Exploring success, failure and loss with a semi-autobiographical lens, the novel follows Athena, its protagonist, as she grapples with the suicide of a friend from college.

Throughout the week, students taking ENG 107: Living Writers studied the novel and came to the event with a plethora of questions. Max Delsohn, an MFA student in the English department who introduced Chen to the audience, said that, utilizing sports, Chen is able to craft a depressing, yet effective, narrative.



“In referring to the point of living, and all apparent pointlessness, what could be more pointless than playing sports?” Delsohn said.

Sarah Harwell, the associate director of creative writing at SU, shared a similar perspective. Harwell doesn’t typically enjoy sports but found the book “fascinating” because it was about both sports and failure.

“I went to the sports section (of a bookstore) and most books were autobiographies of famous athletes and didn’t treat sports as the site of this philosophical inquiry,” Chen said.

When asked by a student how the relationship between her body and mind informed her work, Chen discussed how she rediscovered her body after quitting swimming by going outdoors and taking up cycling.

“We shouldn’t forget our bodies, because I think with our phones, our bodies aren’t doing what they traditionally have been doing, which is being active in the world. I think now, more than ever, we need to keep our bodies in our minds,” Chen said.

The novel’s narrative centers on self-talk; Athena doubts herself amid the loss of her friend and eventually has trouble with her Ph.D. dissertation. But Chen urges readers to break out of that way of thought, seeing it as detrimental to mental wellness.

“Self-talk is about winning, losing — it’s very self-critical. You are always comparing yourself to others.
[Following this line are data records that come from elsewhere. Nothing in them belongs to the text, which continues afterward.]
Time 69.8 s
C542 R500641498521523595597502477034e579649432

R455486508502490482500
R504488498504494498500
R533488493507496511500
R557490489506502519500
That way of thinking has translated into other parts of life … I found it to be quite toxic,” Chen said during the Q&A.

Chen’s upcoming work, “Clam Down,” continues to cover themes of self-perception, mental health and identity, but with a radically different perspective.
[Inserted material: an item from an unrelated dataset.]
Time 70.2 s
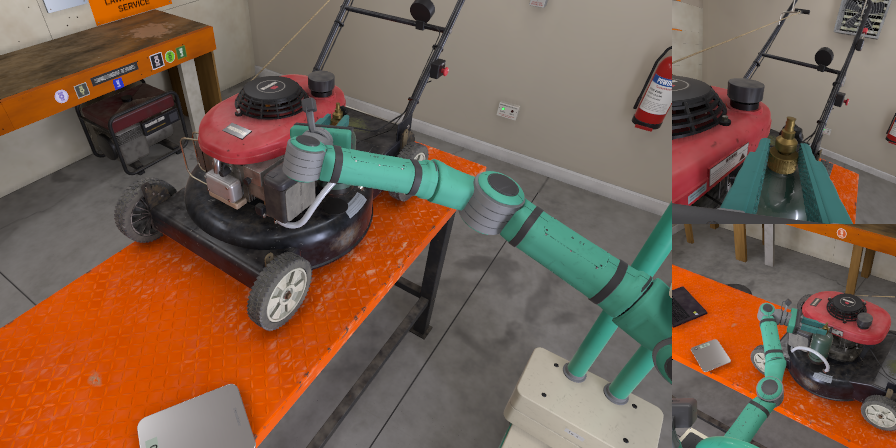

“It’s from the perspective of a clam, which is the ultimate distancing,” Chen said. “It’s not even a human perspective.”

It has its roots in a column Chen wrote for the Paris Review where she was a “mollusk correspondent.” Despite the absurdity, the decision to write from a clam’s perspective was deliberate, Chen said.

It comes from a texting typo that the character in the Paris Review receives from her mother. Instead of “calm down,” the text says, “clam down.” The mistake inspired Chen, who thought about what that implied.

“It actually seemed surprisingly fitting, because when we’re hurting or going through something, we shut down. That’s what I was doing: clamming down,” Chen said.

Chen was influenced by Franz Kafka’s “The Metamorphosis,” as well as Yoko Tawada’s “Memoirs of a Polar Bear,” while writing “Clam Down,” which hits the shelves later this year. But Chen was equally influenced by personal experiences in writing “So Many Olympic Exertions,” drawing heavily from her personal life.

“The novel isn’t a diary, but I wanted it to have that feel. I love reading journals … they’re so intimate,” Chen said. “That was what my friends and I were going through.”